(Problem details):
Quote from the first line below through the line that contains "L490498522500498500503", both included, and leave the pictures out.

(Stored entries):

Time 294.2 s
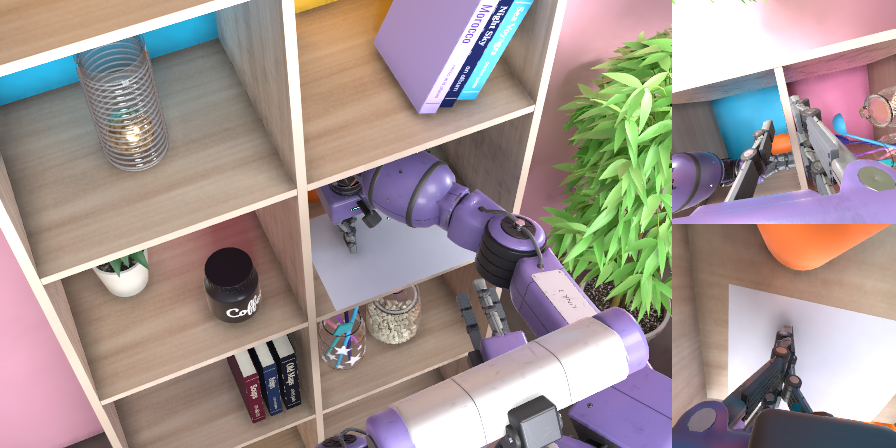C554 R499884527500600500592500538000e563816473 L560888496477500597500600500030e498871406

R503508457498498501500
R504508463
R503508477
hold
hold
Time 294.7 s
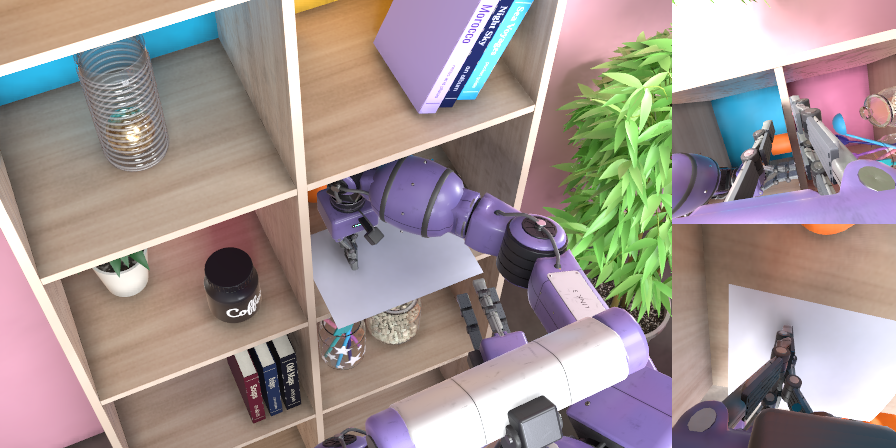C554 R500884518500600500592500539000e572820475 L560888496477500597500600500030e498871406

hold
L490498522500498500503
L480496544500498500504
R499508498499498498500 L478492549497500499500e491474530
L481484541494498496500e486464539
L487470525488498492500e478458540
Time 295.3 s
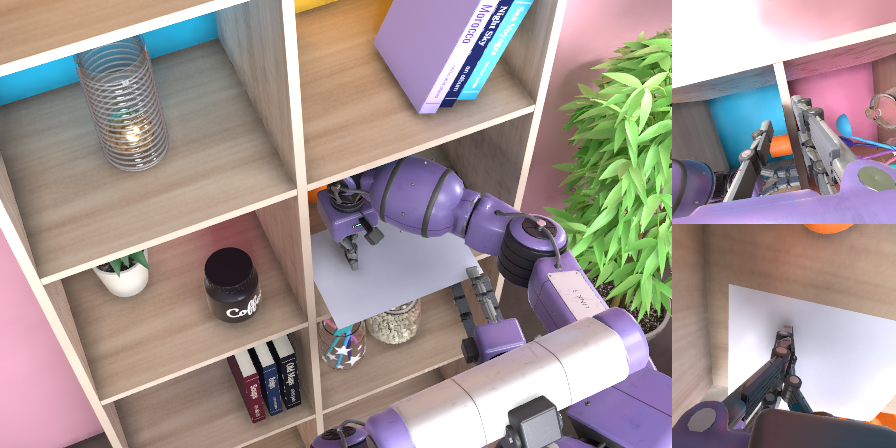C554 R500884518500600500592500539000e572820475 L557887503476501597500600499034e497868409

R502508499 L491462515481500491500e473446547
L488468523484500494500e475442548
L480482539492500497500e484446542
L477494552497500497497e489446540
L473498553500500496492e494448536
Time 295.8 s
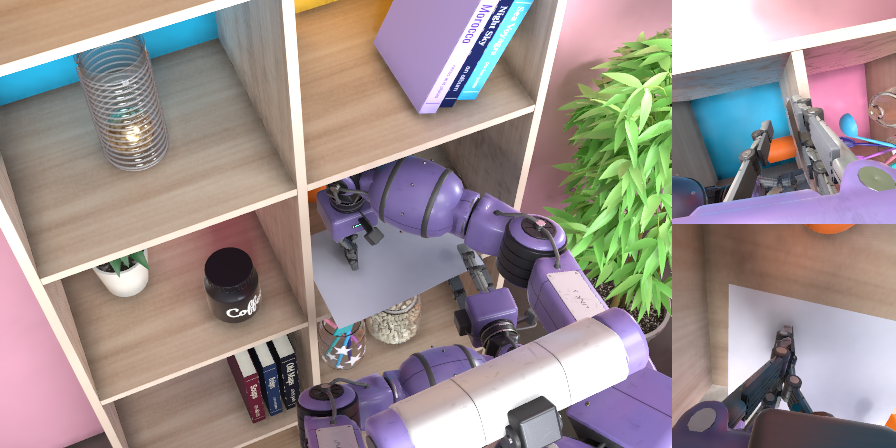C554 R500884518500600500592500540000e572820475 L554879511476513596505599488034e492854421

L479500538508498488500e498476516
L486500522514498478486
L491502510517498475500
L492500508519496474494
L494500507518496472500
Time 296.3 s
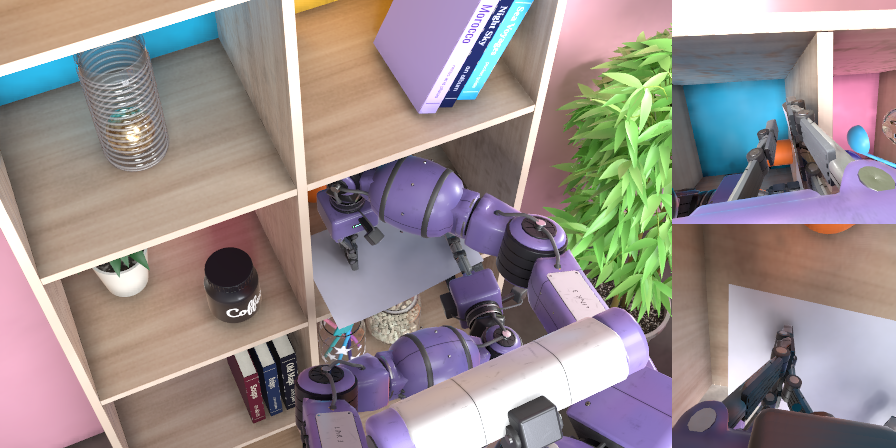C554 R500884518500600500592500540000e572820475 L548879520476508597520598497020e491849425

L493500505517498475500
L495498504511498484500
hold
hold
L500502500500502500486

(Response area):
Time 294.2 s
C554 R499884527500600500592500538000e563816473 L560888496477500597500600500030e498871406

R503508457498498501500
R504508463
R503508477
hold
hold
Time 294.7 s
C554 R500884518500600500592500539000e572820475 L560888496477500597500600500030e498871406

hold
L490498522500498500503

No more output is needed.